Der Fall Hoeneß und die CSU
Lange suchten Horst Seehofer und seine Partei die Nähe zum Präsidenten des FC Bayern. Dies nutzt die SPD nun aus.
München. Horst Seehofer musste dringend weg. Er hatte einen Termin beim Präsidenten. Anfang 2012 verließ der bayrische Regierungschef das Treffen der CSU-Bundestagsabgeordneten in Wildbad Kreuth, um Uli Hoeneß ein paar Kilometer entfernt am Tegernsee zum 60. Geburtstag zu gratulieren. Ein paar Tage später, bei der großen Geburtstags-Sause des FC-Bayern-Präsidenten in München, war Seehofer ebenfalls einer der wichtigsten Gäste. Und Edmund Stoiber auch.

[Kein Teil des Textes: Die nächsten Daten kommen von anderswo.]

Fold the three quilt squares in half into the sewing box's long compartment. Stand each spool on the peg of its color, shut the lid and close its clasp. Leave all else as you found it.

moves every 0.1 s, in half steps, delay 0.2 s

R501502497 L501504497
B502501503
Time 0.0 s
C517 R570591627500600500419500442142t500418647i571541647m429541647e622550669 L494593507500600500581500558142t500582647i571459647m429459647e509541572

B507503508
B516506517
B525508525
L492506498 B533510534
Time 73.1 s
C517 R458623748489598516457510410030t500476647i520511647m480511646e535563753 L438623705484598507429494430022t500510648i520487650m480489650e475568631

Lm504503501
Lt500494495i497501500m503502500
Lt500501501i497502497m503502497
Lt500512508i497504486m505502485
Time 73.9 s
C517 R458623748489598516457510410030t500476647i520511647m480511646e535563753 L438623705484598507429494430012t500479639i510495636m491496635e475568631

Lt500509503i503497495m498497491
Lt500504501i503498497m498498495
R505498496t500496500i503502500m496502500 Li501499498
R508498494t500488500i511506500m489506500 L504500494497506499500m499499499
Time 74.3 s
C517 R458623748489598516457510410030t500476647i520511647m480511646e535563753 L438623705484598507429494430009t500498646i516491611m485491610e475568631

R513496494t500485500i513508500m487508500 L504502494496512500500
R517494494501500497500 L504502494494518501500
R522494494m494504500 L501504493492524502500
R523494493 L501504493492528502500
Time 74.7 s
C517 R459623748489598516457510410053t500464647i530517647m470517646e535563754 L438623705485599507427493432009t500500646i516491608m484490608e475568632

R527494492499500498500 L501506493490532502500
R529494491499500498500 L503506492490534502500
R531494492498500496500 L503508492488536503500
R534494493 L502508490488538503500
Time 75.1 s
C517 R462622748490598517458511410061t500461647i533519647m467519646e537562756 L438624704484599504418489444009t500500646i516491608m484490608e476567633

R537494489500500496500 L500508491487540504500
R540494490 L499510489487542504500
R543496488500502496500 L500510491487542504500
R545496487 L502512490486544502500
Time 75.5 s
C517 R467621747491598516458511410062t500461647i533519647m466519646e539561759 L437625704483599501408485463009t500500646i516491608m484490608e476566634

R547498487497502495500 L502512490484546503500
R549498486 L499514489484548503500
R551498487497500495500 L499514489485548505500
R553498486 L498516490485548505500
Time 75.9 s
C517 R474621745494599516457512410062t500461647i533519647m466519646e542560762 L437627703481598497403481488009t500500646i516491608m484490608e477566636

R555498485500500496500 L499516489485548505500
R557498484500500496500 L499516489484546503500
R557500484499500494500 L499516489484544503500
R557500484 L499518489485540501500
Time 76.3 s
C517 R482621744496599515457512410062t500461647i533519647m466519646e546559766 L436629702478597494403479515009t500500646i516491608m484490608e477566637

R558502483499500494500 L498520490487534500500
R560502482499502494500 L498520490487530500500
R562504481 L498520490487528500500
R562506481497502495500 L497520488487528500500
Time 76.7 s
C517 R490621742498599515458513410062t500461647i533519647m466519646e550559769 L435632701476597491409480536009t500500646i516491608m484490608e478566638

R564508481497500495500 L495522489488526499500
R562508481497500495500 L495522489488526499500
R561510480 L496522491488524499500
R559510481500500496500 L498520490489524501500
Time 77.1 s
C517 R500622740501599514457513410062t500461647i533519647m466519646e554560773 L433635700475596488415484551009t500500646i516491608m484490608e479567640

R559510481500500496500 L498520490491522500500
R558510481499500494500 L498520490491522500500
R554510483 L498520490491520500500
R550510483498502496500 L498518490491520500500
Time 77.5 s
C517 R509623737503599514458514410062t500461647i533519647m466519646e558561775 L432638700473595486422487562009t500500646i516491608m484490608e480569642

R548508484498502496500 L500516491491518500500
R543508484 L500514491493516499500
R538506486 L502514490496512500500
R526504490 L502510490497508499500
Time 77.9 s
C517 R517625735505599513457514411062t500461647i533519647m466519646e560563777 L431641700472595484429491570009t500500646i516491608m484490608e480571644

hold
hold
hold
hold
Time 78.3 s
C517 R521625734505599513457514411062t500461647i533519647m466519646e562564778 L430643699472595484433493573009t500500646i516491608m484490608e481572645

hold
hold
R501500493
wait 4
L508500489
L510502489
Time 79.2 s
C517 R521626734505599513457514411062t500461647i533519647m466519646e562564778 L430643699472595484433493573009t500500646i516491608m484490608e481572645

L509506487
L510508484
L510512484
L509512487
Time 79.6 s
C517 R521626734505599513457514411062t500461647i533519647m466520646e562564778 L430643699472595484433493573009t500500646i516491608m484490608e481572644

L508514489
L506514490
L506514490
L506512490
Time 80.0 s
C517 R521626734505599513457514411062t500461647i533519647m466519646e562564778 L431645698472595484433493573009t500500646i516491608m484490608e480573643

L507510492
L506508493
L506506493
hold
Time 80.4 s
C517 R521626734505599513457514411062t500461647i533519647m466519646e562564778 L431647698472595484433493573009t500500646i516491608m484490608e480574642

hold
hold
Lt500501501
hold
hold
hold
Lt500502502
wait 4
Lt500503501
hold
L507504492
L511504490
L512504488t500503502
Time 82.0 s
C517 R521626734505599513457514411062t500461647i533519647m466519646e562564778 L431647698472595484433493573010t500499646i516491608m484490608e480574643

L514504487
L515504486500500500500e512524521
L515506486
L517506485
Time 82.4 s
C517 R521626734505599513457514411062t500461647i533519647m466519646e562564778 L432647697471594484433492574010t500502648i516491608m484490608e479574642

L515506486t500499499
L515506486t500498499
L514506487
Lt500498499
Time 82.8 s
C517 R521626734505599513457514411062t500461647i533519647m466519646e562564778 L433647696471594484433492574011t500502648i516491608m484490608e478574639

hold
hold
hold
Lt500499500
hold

Uli Hoeneß und die CSU: Das ist nicht irgendeine Beziehung, und der Vereinsboss ist für die Partei nicht irgendwer. Deshalb sorgen sich viele Christsoziale, dass ihre Partei in die Affäre um die Steuerhinterziehungs-Vorwürfe gegen Hoeneß hineingezogen werden könnte — ausgerechnet wenige Monate vor den wichtigen Wahlen in Bayern und im Bund. Der Fall könne der CSU durchaus schaden, räumt einer aus der Parteiführung ein. Weil man die Nähe zu Hoeneß gesucht habe — und umgekehrt.
Zwar ist nicht davon auszugehen, dass irgendein führender oder ehemals führender CSU-Politiker von Hoeneß’ Millionen in der Schweiz gewusst hat. „Man kennt von den Leuten, mit denen man sich trifft, nicht immer gleich alle dunklen Seiten“, sagte ein Christsozialer. Und doch hat der Fall Hoeneß auch Seehofer persönlich schneller erreicht, als dem Politiker lieb sein dürfte. Seehofer sagte, er sei bereits vor „einer geraumen Zeit“ über das Verfahren informiert worden. „Das müssen jetzt die Justiz- und Finanzbehörden regeln.“
Die engen Bande zwischen Hoeneß und der CSU sind bekannt — von den persönlich engen Beziehungen zwischen dem 61-Jährigen auf der einen Seite und Seehofer, Stoiber & Co. auf der anderen ganz abgesehen. 2010 war Hoeneß beispielsweise auch zu Gast bei einer CSU-Vorstandsklausur in Wildbad Kreuth. Damals empfahl der FC-Bayern-Mann der Partei: „Ziel muss sein, wieder ganz nach oben zu kommen, und oben heißt für mich 55 Prozent.“ Und Seehofer sagte voller Hochachtung: „Vom FC Bayern kann man sich abgucken, wie man trotz großer Herausforderungen Erfolg haben kann.“
Die CSU versuchte sogar, Hoeneß offiziell zu ihrem Kandidaten zu machen. So soll die oberbayerische CSU-Bezirksvorsitzende Ilse Aigner dem Fußball-Präsidenten einen durchaus aussichtsreichen Platz auf der Landtagsliste angeboten haben — Hoeneß aber sagte ab. Heute dürfte Aigner wohl froh darüber sein.
Seehofers Kontrahent, SPD-Spitzenkandidat Christian Ude, lästerte mit Blick auf das von der CSU befürwortete Steuerabkommen mit der Schweiz: „Allgemein gesprochen muss ich sagen, dass ich es seit Jahren nicht verstehe, warum die CSU so viele Sympathien für Steuerhinterzieher hegt, obwohl sie sonst so für ,Law and Order’ auftritt.“ Dass Hoeneß „so heftige Sympathien für die CSU“ hege, finde bald vielleicht eine zusätzliche Erklärung, spekulierte der bayrische SPD-Politiker.